Chicco Testa: “Non abbiamo mai chiesto quattrini, abbiamo chiesto autorizzazioni”
Non fondi, ma autorizzazioni per consentire un capillare sviluppo impiantistico nel Paese. È questo l’appello lanciato dalle associazioni di categoria all’alba della fase attuativa del Piano Nazionale di Ripresa e Resilienza che destina proprio al comparto degli impianti un miliardo e mezzo di euro. L’obiettivo è chiaro: per poter parlare di vera transizione ecologica i target di raccolta non bastano più, perché se a un buon livello di differenziata non corrispondono ottime percentuali di riciclo, della transizione non resterà che uno slogan. Questo quanto emerso dall’evento “Ri-Conoscere l’Ambiente”, l’iniziativa green di Sienambiente che nei giorni scorsi ha aperto un focus sui temi dell’economia circolare, della valorizzazione dei materiali e della sostenibilità.
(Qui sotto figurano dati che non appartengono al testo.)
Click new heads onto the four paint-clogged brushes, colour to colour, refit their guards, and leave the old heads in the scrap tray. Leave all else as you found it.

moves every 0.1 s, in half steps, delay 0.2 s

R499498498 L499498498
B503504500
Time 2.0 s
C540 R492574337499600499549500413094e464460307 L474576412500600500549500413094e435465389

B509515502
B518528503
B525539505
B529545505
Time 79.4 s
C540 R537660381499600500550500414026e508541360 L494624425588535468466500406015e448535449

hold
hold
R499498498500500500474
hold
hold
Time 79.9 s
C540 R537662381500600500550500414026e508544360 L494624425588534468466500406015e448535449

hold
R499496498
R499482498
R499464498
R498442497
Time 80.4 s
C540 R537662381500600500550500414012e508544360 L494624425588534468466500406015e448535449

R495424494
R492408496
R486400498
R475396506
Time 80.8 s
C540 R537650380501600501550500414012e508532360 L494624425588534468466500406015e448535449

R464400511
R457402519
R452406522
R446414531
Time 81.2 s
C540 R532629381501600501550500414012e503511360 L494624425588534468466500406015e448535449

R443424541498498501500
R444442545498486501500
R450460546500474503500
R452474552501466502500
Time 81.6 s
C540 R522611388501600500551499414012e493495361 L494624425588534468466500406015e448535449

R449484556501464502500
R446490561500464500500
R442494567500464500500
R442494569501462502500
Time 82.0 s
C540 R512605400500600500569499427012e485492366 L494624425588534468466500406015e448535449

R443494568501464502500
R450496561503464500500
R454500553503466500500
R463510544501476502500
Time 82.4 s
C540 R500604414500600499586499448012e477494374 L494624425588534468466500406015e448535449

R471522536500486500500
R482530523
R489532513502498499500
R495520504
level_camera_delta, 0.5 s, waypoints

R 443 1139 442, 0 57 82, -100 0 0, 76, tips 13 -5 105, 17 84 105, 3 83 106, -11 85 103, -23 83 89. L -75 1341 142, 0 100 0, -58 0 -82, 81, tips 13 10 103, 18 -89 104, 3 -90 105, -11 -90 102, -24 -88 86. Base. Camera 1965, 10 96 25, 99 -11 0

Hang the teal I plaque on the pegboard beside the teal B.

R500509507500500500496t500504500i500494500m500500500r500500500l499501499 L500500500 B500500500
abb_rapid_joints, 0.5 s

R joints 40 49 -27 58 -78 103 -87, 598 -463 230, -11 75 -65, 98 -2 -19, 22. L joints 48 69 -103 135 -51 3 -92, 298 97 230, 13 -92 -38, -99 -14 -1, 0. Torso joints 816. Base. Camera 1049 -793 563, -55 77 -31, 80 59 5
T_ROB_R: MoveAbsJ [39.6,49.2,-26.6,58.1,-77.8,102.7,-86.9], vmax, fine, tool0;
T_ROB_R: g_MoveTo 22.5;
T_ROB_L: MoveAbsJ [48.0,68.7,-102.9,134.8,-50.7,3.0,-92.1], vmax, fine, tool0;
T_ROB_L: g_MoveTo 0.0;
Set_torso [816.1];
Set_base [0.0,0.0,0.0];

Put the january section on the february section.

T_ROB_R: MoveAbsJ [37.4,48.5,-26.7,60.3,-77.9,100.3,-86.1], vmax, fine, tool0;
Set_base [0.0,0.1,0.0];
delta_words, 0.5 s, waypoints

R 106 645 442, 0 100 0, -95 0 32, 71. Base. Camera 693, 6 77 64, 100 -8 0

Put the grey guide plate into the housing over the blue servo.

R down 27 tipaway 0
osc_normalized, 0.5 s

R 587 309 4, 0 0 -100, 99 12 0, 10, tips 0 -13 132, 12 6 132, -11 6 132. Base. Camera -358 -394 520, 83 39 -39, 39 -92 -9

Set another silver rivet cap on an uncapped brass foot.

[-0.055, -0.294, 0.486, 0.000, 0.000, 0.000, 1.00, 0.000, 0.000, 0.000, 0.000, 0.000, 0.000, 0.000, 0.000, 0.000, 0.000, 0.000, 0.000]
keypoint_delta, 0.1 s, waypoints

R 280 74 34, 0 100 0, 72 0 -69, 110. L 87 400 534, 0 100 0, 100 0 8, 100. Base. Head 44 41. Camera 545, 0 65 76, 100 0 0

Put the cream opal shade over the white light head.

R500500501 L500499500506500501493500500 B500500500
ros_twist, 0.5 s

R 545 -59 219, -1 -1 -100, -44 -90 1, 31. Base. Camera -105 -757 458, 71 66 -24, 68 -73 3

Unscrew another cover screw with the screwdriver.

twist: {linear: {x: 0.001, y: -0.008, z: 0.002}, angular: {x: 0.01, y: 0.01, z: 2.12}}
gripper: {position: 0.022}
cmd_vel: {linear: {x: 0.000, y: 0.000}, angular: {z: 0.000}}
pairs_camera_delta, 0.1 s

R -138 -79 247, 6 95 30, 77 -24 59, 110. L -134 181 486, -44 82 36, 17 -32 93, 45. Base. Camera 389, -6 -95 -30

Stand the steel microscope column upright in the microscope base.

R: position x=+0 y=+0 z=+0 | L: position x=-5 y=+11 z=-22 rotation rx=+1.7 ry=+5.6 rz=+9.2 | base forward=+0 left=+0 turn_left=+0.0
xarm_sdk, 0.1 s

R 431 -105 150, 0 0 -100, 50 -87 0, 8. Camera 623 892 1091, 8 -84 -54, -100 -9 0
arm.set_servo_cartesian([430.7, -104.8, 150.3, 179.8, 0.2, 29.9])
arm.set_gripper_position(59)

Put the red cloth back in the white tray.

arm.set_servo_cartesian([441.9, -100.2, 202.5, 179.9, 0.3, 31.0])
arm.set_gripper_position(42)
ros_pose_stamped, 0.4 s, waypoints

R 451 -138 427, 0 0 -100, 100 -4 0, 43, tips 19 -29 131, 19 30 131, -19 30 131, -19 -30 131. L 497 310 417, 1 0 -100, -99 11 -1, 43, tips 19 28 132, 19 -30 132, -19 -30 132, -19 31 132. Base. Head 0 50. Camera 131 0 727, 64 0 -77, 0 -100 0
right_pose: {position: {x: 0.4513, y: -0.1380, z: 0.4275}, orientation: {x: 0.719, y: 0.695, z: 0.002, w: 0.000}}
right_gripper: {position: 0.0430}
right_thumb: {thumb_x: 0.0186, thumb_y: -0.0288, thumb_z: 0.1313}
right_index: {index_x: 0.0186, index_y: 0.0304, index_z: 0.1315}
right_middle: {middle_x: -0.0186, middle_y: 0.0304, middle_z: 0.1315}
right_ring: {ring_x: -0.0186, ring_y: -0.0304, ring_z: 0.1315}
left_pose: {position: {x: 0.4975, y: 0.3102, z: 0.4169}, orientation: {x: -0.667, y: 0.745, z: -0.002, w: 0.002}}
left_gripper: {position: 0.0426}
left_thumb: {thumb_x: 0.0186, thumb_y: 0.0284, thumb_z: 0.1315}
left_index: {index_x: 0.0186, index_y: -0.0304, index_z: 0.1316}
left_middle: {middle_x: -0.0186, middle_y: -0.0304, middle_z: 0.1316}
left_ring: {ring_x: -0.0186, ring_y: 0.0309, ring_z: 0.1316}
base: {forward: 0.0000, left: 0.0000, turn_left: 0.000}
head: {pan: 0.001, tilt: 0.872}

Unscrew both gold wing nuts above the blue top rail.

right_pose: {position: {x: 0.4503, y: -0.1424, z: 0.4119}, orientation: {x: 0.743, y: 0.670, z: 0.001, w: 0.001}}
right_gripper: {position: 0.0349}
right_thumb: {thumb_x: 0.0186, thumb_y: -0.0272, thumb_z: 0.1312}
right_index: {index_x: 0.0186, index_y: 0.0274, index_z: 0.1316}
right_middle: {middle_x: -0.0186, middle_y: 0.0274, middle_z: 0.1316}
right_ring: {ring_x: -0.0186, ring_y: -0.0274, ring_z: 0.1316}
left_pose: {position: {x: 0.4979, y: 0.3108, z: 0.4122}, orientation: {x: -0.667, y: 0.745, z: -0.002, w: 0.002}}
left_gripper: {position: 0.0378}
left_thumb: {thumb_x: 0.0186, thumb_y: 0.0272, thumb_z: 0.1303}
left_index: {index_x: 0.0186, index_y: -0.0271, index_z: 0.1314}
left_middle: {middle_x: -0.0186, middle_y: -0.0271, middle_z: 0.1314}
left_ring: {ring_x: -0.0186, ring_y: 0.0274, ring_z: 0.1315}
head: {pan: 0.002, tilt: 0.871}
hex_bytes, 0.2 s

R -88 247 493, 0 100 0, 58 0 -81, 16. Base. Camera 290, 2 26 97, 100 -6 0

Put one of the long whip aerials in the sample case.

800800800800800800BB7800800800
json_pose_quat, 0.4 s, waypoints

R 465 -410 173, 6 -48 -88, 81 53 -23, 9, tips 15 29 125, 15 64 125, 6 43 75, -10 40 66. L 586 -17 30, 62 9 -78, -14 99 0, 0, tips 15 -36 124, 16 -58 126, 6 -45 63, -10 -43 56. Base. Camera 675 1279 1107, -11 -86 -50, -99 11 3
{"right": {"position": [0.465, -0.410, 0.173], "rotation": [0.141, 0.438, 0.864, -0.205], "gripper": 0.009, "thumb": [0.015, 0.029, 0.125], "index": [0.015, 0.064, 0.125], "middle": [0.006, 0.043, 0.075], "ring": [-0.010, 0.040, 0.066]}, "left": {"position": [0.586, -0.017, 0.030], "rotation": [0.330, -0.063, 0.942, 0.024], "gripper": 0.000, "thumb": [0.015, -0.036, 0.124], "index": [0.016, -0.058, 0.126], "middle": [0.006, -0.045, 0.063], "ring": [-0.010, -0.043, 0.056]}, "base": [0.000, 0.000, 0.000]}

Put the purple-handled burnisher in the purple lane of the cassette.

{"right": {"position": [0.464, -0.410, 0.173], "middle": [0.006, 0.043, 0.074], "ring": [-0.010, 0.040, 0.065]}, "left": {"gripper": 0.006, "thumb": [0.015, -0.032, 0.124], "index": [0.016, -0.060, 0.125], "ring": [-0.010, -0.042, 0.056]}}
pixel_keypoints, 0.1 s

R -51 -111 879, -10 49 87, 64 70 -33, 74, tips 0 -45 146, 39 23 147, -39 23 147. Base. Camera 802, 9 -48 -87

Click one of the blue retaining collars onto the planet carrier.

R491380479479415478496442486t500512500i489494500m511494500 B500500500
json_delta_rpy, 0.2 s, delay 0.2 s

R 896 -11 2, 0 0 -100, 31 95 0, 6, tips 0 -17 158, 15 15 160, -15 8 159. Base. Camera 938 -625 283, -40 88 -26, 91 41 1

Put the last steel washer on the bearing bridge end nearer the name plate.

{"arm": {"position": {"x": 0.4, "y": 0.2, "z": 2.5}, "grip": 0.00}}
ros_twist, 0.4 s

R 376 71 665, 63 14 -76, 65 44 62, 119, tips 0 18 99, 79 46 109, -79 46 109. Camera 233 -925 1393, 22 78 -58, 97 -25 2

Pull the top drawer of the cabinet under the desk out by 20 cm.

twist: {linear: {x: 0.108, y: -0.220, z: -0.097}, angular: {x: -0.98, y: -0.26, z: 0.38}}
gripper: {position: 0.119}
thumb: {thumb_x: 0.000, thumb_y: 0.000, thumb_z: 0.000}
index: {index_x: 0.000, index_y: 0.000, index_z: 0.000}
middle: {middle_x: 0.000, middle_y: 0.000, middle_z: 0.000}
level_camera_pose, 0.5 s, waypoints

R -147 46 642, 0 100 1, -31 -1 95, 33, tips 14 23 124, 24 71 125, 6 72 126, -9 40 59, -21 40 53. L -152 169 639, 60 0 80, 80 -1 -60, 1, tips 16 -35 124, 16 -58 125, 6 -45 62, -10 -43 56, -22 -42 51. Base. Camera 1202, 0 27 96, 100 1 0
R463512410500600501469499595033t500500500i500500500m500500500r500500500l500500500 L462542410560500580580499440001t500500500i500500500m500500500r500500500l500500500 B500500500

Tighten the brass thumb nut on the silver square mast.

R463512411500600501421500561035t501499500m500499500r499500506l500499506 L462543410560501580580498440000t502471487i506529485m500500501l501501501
E se è vero che il miglior rifiuto è proprio quello non prodotto, allora sarà indispensabile per vincere la sfida della transizione verde impegnarsi anche su un lavoro di prevenzione, a partire da modelli di produzione e di progettazione dei prodotti più sostenibili per impedire che elementi potenzialmente dannosi per la salute umana e per l’ambiente entrino nel mercato europeo. “Sicuramente a livello europeo ci sarà molto da fare. Io spero che soprattutto nell’uso dei fondi del Recovery Fund, ma in generale nelle politiche che metteremo in campo a livello nazionale, non ci si focalizzi solo sulla parte finale, quindi della gestione del rifiuto a valle, ma si lavori molto di più su ciò che è a monte, quindi sulla prevenzione. Su questo aspetto penso ci sia molto da fare perché noto una carenza del nostro Piano nazionale” spiega Eleonora Evi, europarlamentare del Europa Verde.
È chiaro, però, che solo la prevenzione non può bastare, perché per chiudere il ciclo dei rifiuti all’Italia occorrono impianti di gestione, ma tra il dire e il fare ci sono di mezzo autorizzazioni che tardano ad arrivare, pratiche e lungaggini burocratiche che rallentano l’iter. Solo nel migliore dei casi, poi, dopo questa complessa trafila, si arriva alla costruzione e alla messa in funzione dell’impianto. Ma nel frattempo passano anni e i rifiuti, ovviamente, devono essere gestiti. È così che iniziano i lunghi viaggi verso altre regioni o in casi estremi, anche in altre nazioni, percorrendo chilometri e chilometri che in termini di costi si traducono in danni per le tasche del Paese e in termini di emissioni in danni ancor più gravi per l’ambiente. “Noi abbiamo seminato erbacce per anni e anni. Abbiamo costruito in questo Paese una cultura del no, che ha prodotto effetti nefasti e ne siamo un po’ tutti responsabili” dichiara Chicco Testa, Presidente FISE Assoambiente.
Una cultura del no da sradicare affinché il rifiuto non sia più visto come problema da arginare, ma come una risorsa da trasformare in qualcosa di nuovo, riciclato e, meglio ancora, se ulteriormente riciclabile. Purtroppo, però, l’Italia non eccelle per omogeneità con il Settentrione che storicamente primeggia sulle regioni del Mezzogiorno, la Lombardia ad esempio ha già raggiunto i target europei con un +60% di riciclo e -5% di smaltimento in discarica. Ma i divari territoriali, spesso, si manifestano anche all’interno della stessa regione. È il caso della Toscana, divisa tra un Sud che procede spedito lungo il percorso di economia circolare e un Nord che, invece, non riesce a chiudere il proprio ciclo di rifiuti.
“La Toscana del Sud ha gli impianti e la Toscana del Nord ne è quasi priva e tutti quelli che vanno incontro a scadenze, non vengono ‘revampati’, ma vengono chiusi. Ecco perché ci sono impianti in provincia di Siena, di Arezzo e qualcosa anche a Grosseto, ma altre province sono totalmente sprovviste, come Firenze che ha le maggiori necessità” spiega Alessandro Fabbrini, presidente Sienambiente. C’è ancora tanto su cui lavorare, ma senza una reale presa di coscienza della necessità di nuovi impianti per chiudere il ciclo dei rifiuti, i fondi del PNRR non basteranno all’Italia per vincere la sfida.